Israel aviation stabilises with resumed foreign flights
El Al reported higher profits as foreign airlines resumed Tel Aviv flights, restoring competition and boosting tourism. Passenger demand continues to recover, strengthening Israel’s aviation and services sectors heading into 2026.
El Al Airlines reported a significant profit increase as foreign carriers resumed flights to Tel Aviv, restoring capacity to Israel’s aviation market after a period of geopolitical disruption. The rebound marks a critical stabilisation point for Israel’s economy, improving passenger connectivity, lowering fare pressures and lifting activity across tourism-linked services.
The mechanism behind El Al’s improved profitability stems from dynamics observed during the temporary reduction in foreign airline presence. When global carriers suspended operations, El Al captured a disproportionately large share of outbound and inbound passengers, supporting elevated load factors and strong yields. Revenue per available seat kilometre (RASK) climbed as scarcity conditions enabled higher fares.

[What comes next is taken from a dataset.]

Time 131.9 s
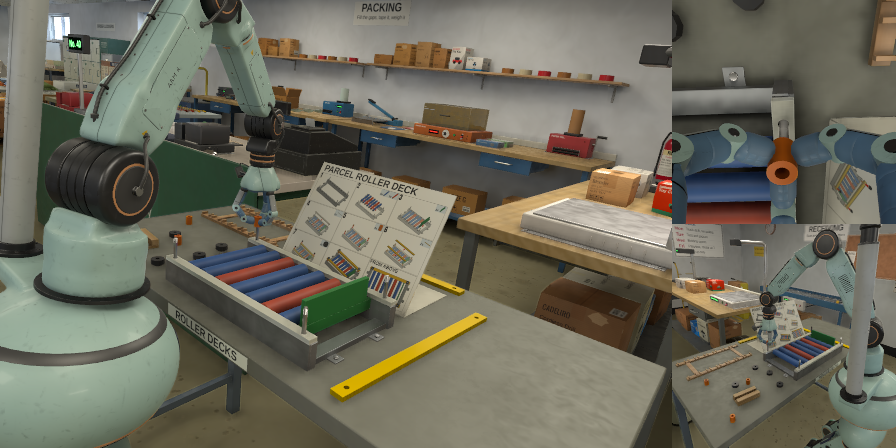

Now, with foreign carriers gradually returning—including major European and Gulf operators—the aviation ecosystem is transitioning from scarcity pricing to normalised competition. Yet El Al’s financial performance remains strong due to cost discipline, better fleet utilisation and improved operational resilience.
Macroeconomic effects are broad. Tourism flows are recovering, supporting hotels, restaurants, retail and ground transport. Israel’s services exports benefit from restored international mobility, and business travel is rebounding as foreign executives and investors resume in-person engagement. The shekel appreciated marginally as financial markets welcomed signs of economic stabilisation.
Sectorally, the return of foreign airlines increases seat capacity, exerting downward pressure on fares but expanding route diversity. This improves accessibility for Israel’s tech ecosystem, a major beneficiary of global mobility. For El Al, the shift introduces competitive pressure but also provides demand certainty as international capacity normalises.
Risks revolve around geopolitical volatility, insurance-cost volatility for aviation routes, and global oil-price fluctuations affecting jet-fuel expenses. El Al must manage fleet-renewal cycles, fuel hedging and labour costs to maintain competitive margins as capacity expands.
Forward indicators include passenger-volume growth, airline-capacity schedules, hotel-occupancy data and inbound-business travel metrics. The pace of recovery will determine whether Israel’s aviation and tourism sectors fully rebound by late 2026.
The broader implication is that Israel’s aviation system has demonstrated resilience, leveraging strong underlying demand even during periods of disruption. El Al’s performance reflects both opportunistic gains and structural improvements that may support long-term competitiveness as global connectivity normalises.